Published September 20, 2023
Robert Bies, PharmD, PhD, professor, Department of Pharmaceutical Sciences, has been appointed associate dean for Graduate Education, effective September 1.
In this newly established role, Bies will bring leadership to the PhD programming at the University at Buffalo (UB) School of Pharmacy and Pharmaceutical Sciences (SPPS). His primary responsibility will be growing our PhD programming and associated areas involving recruitment, budgeting and governance.
Bies will oversee all aspects of our on-site graduate programs and will advance the impact of our on-line MS programming. He will lead the division directors of Graduate Studies in managing our Pharmaceutical Sciences PhD and MS programs, the Pharmacometrics and Personalized Pharmacotherapy and the Clinical and Translational Therapeutics MS programs and will also lead the Office for Graduate Education.
“This is a very unique time at the School of Pharmacy and Pharmaceutical Sciences with significant growth and evolution of the graduate programs encompassing the PhD in Pharmaceutical Sciences and the MS degrees in Pharmaceutical Sciences, Pharmacometrics and Personalized Pharmacotherapy and Clinical and Translational Therapeutics,” says Bies.
Bies earned his PharmD from the University of Texas at Austin and University of Texas Health Science Center San Antonio in 1994 and his PhD Pharmacology degree from Georgetown University in 1998. He then went on to complete postdoctoral training at Georgetown University in the Center for Drug Development Sciences until 2000. From 2000-2009 he served as an assistant professor at the University of Pittsburgh School of Pharmacy. He went on to serve as associate professor of Medicine and Medical and Molecular Genetics at the Indiana University School of Medicine and as director of the Disease and Therapeutic Response Modeling program for the Indiana Clinical Translational Sciences Institute from 2009-2015.

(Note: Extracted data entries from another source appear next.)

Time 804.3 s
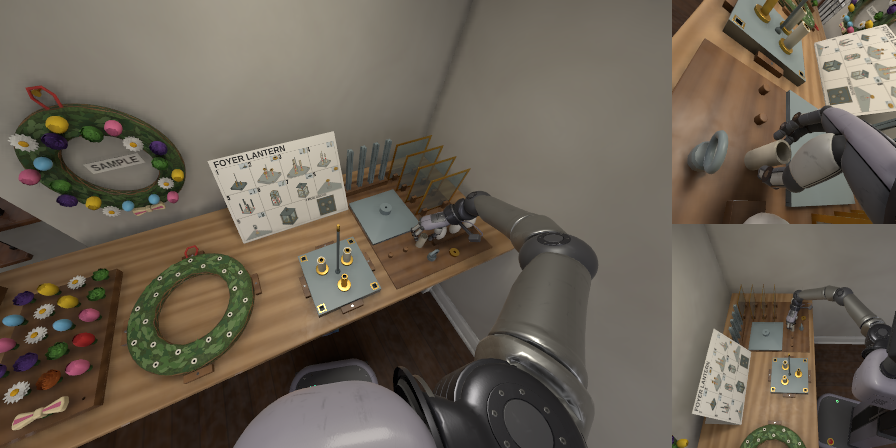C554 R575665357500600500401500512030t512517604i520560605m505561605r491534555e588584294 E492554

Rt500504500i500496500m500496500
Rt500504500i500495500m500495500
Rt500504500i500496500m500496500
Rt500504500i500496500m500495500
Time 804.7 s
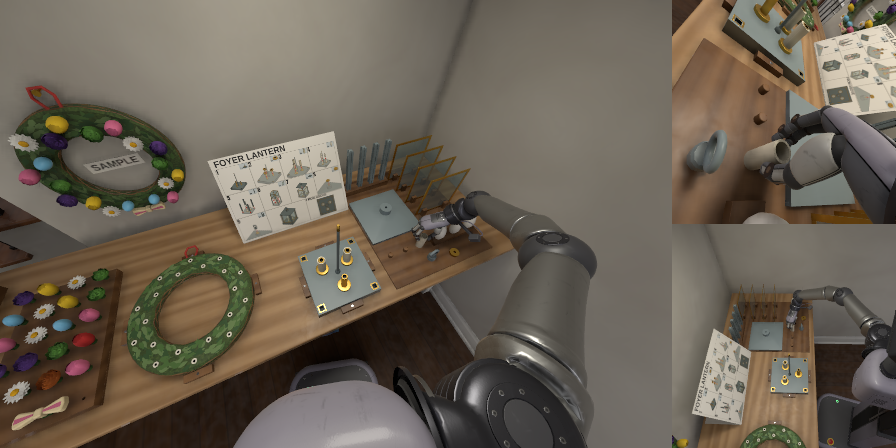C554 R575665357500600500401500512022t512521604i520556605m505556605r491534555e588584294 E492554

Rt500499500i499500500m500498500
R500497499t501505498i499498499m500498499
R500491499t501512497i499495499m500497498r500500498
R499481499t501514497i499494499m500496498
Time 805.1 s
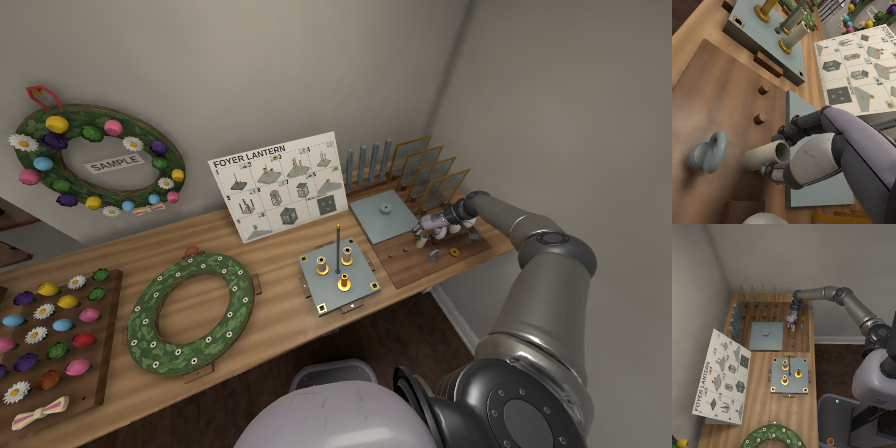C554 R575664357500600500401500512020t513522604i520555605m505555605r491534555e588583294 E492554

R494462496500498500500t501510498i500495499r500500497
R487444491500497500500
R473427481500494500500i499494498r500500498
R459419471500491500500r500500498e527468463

In 2015 Bies joined SPPS and currently serves as a professor in the Department of Pharmaceutical Sciences. He is also a member of the UB Institute for Computational Data Science. Bies additionally serves as a project scientist at the Centre for Addiction and Mental Health, University of Toronto, is on the editorial boards for numerous scientific journals and is a member of several national scientific organizations.
His research focuses on the application of pharmacometric approaches in HIV, addiction, psychiatry, oncology, and neurology and novel methods development including machine learning approaches to model selection and optimization methods for parameter optimization in dynamic systems.
“I am delighted to have the opportunity to engage in this role,” Bies adds. “I look forward to working with my colleagues and the Dean to shepherd the graduate programs through this period of significant change.”